Yirmi sekiz şubat’ın yirminci yılını idrak ettiğimiz bugünlerde Abdullah Harmancı ve Mehmet Kahraman öncülüğünde önemli bir antoloji yayımlandı. Yirmi Sekiz Şubat’a Yirmi Sekiz Öykü alt başlığı ile yayımlanan antolojiye öykümüzün değerli yazarları öyküleri ile katkı vermiş.
Toplumda derin travmalara yol açan 28 Şubat’ın üzerinden yirmi yıl geçse de neden olduğu yaralar henüz kapanmış değil. Kutuplaşmanın keskin bir şekilde hissedildiği o günlere dair yaşananlar elbette edebiyata da yansıyacaktı; öyle de oldu, gerek bireysel acılar gerekse toplumsal kırılmalar roman, öykü ve şiire konu oldu. Dergilerde ve kitaplarda kalan öyküler bu antoloji sayesinde bir bütün haline getirilmiş oldu. Hazırlanan antolojinin bir diğer faydası ise o döneme toplu bir bakış sunması. Yaşanan olaylarda başta başörtüsü olmakla birlikte memurluktan atılanlar, namaz kılması engellenen insanlar, aileleriyle ilişkisi kopan bireyler, psikolojisi bozulan insanlar, kat sayı mağduriyeti nedeniyle istediği okullarda okuyamayan öğrencilerin hayatarına bütün yönleriyle dokunuluyor.
28 Şubat’ı ve dolayısıyla o dönemde yaşanları daha iyi anlamak için bu antoloji ile birlikte önemli bir eksikliğin giderildiğini söyleyebiliriz.
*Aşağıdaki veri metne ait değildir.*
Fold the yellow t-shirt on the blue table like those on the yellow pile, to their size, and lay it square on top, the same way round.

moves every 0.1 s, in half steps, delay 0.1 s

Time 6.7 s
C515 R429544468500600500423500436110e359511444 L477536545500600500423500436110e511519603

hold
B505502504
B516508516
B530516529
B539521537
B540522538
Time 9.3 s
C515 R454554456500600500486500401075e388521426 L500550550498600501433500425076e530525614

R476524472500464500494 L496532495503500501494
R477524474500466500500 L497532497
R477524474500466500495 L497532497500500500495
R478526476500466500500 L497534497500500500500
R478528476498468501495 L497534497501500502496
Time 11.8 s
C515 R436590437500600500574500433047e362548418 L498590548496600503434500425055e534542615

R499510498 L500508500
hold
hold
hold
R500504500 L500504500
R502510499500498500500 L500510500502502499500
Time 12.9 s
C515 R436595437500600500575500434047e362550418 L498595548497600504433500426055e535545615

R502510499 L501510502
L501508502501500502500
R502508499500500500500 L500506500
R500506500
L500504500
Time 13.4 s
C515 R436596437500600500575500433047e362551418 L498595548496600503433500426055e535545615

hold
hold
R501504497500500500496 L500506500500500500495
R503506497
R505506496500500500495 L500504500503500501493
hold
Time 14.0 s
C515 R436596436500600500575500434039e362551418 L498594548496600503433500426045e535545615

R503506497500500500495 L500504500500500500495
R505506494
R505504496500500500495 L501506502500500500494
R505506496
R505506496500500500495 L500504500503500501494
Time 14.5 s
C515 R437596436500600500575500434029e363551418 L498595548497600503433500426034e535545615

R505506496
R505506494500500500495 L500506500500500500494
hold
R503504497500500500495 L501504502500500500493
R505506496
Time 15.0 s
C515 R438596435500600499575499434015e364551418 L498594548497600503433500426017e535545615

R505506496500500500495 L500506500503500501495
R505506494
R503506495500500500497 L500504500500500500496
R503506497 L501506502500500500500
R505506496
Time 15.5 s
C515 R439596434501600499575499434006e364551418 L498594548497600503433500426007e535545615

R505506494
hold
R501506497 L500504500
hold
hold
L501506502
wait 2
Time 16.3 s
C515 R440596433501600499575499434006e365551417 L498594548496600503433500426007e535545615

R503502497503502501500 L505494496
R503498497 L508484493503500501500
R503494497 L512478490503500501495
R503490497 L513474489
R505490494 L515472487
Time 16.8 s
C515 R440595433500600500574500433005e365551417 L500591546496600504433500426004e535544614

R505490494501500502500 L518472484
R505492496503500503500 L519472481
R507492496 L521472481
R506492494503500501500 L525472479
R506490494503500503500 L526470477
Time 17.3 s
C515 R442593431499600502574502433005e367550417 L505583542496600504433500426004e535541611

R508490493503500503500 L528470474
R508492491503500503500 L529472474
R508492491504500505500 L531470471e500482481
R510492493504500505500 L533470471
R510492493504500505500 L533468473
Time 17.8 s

Kitabın ön sözü bu konuda yeterli bir açıklama mahiyetindedir.
Ön Söz
28 Şubat 1997 günü Türkiye için zor bir gündü. Dokuz saat süren Milli Güvenlik Kurulu’nda TSK mensupları tarafından rahmetli Necmettin Erbakan’ın başbakanlığını yaptığı hükumete dikte edilen ve derhal uygulanması istenen “öneriler” arasında, bu ülkede yaşayan dindarlar üzerinde büyük travmalara yol açacak maddeler vardı. İmam Hatiplerin orta kısımlarının kapatılmasına sebep olacak zorunlu eğitim yasasından kamuda ve üniversitede bulunan başörtülü öğrencilerin veya görevlilerin işten ya da okuldan atılmalarına yol açacak kılık kıyafet düzenlemelerine kadar pek çok gayriinsani “tavsiyenin” yer aldığı bu liste bir şekilde uygulanmaya konuldu ve sonucu çok vahim oldu. Bütün bu vahametin edebiyata yansımaması düşünülemezdi. Nitekim edebiyatın üç ana türü gibi gözüken roman, öykü ve şiir alanında, son 20 senede, bu travmaya ilişkin çeşitli eserler verildi. Bu eserlerin belli bir sayım dökümü yapılmadan “28 Şubat edebiyatı”nın cılız bir edebiyat olduğu hatta böyle bir edebiyatın hiç olmadığı gibi yargılara ulaşılmasını kolaycılık olarak görmekteyiz. Nitekim öykü alanın-da verilen ürünler bu antolojide ortaya çıkan hacmin iki katı kadardır. Şiir ve roman alanında da, yakında ortaya çıkmış veya çıkmak üzere olan bazı araştırmalardan öğrendiğimiz kadarıyla üzerinde konuşulmayı hak eden bir yekûn bulunmaktadır. Bunun edebi tahlili ise ayrı bir konudur. Öncelikle 28 Şubat hakkında edebiyatçılarımızın ibda ettikleri eserlerin sayım dökümü yapılmalıdır. Bu nicelik odaklı çalışmalardan sonra meselenin mahiyetini anlamak kolaylaşacaktır. Elinizdeki antoloji de böylesi bir niyetle yayınlanmaktadır. Bu süreçte ortaya konulan öykülerin önemli bir kısmı bu seçkiye alınmıştır. Antolojimizde, ilk defa burada yayınlanan öyküler de bulunmaktadır. 28 Şubat travmasını edebiyatımızın teğet geçtiğini, edebiyatımızın görevini yerine getirmediğini ifade etmek için henüz ödevimizi yapmış değiliz. İşte bu antoloji, biraz olsun bu eksikliği gidermeyi amaçlamaktadır.